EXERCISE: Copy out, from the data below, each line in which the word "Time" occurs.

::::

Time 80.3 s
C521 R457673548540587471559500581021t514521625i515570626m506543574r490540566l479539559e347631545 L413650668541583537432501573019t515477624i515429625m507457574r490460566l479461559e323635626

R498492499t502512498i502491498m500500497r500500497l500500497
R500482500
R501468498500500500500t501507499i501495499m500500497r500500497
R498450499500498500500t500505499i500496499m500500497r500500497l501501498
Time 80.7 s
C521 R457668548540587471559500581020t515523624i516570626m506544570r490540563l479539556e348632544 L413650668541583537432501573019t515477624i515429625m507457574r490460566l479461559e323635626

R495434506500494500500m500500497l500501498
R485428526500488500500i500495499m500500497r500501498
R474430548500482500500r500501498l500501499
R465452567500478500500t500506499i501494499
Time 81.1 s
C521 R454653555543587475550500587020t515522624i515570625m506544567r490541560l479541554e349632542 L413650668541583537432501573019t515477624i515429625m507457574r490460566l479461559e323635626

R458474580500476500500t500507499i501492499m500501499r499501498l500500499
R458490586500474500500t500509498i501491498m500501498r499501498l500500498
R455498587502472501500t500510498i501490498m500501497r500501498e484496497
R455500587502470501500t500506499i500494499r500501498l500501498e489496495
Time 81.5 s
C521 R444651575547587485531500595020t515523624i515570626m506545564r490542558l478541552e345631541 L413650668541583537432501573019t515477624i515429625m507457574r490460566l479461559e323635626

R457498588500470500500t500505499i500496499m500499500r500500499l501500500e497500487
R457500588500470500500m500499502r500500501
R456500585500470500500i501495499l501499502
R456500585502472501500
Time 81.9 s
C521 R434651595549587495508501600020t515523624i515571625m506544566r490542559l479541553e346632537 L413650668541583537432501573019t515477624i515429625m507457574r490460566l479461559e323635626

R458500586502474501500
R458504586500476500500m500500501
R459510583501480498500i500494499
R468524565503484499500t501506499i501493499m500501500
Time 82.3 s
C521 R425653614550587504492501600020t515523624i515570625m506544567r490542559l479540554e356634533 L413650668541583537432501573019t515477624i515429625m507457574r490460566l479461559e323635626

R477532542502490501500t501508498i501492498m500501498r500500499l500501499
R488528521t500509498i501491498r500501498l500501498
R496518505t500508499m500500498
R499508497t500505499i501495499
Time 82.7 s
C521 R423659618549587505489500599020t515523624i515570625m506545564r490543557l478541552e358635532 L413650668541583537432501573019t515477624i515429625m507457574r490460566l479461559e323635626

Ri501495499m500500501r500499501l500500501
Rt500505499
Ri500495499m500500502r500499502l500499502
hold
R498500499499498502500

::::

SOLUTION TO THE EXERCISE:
Time 80.3 s
Time 80.7 s
Time 81.1 s
Time 81.5 s
Time 81.9 s
Time 82.3 s
Time 82.7 s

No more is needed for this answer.